C’est une histoire d’amour simple, demandant à l’être cher s’il restera présent dans les moments difficiles. Le texte demande si, au-delà des jours ensoleillés que tout le monde apprécie, cette personne pourra supporter la pluie et les tempêtes.

Chaque chanteur donne le meilleur de lui-même, et malgré la structure simple et directe du morceau, celui-ci reste captivant pendant ses cinq minutes. Ballade dramatique et luxuriante, « Can You Stand The Rain » a capturé une magie particulière en 1988, ouvrant la voie à d’innombrables autres artistes R&B.

Foreigner — I Want to Know What Love Is

Parmi les classiques les plus incontournables des années 80, « I Want to Know What Love Is » est sans doute la chanson d’amour définitive de cette époque. Dans ce morceau, Foreigner rassemble tout ce qui faisait la grandeur de la musique de ce moment : des synthétiseurs et des claviers doux, des voix magnifiques, et une progression cinématographique lente qui semble tourbillonner dans les oreilles jusqu’à une conclusion grandiose.

Sortie comme single principal de l’album « Agent Provocateur » en 1984, cette power ballad est simple mais redoutablement efficace. Elle permet à la sincérité de transformer des paroles basiques — exprimant le besoin de savoir ce qu’est véritablement l’amour — en un message d’une profondeur bouleversante.

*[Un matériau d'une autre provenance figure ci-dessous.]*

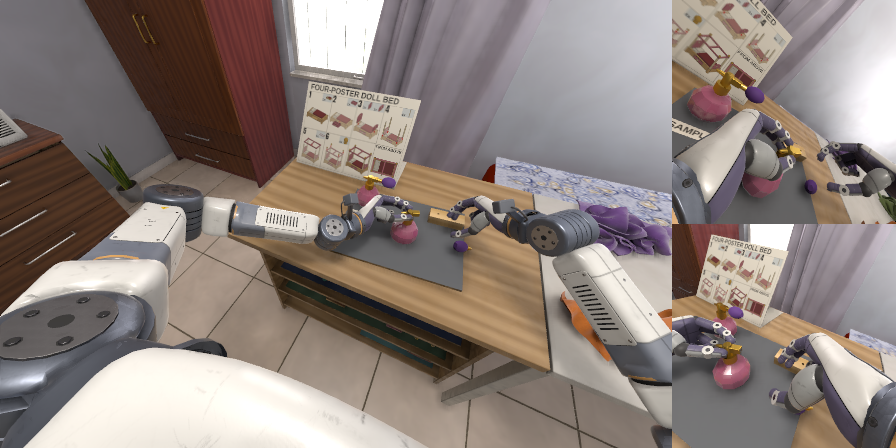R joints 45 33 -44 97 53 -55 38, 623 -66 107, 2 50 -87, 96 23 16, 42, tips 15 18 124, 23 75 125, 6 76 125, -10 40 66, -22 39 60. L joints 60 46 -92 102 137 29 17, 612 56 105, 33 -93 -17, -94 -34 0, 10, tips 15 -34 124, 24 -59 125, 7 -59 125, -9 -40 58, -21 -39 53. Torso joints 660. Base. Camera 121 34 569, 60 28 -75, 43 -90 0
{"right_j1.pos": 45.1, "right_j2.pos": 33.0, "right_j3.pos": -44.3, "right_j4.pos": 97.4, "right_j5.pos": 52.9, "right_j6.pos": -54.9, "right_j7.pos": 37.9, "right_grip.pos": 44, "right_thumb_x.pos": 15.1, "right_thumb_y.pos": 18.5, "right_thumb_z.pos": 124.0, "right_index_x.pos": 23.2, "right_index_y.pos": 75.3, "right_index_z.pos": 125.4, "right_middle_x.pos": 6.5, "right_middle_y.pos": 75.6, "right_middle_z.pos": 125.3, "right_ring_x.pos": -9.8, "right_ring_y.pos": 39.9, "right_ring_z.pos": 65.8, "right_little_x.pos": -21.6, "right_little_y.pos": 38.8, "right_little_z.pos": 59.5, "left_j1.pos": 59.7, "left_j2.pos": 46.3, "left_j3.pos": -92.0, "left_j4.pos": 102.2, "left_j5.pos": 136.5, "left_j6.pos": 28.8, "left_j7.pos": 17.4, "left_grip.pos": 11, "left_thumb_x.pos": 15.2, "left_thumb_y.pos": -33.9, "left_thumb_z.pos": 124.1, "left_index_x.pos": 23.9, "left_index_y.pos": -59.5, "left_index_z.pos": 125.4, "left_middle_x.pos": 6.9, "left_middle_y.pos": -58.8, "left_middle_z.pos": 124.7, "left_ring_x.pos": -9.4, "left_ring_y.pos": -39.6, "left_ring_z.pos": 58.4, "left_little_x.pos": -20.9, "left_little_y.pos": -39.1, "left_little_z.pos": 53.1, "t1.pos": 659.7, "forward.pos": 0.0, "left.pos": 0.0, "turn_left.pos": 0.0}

Avec des racines gospel évidentes, soutenue dans sa seconde moitié par des chœurs, la chanson reste envoûtante tout au long de ses cinq minutes. Si les amateurs de rock l’ont sans doute entendue des millions de fois, elle mérite d’être réécoutée consciencieusement, loin de la radio, pour retrouver la magie intacte de la toute première écoute.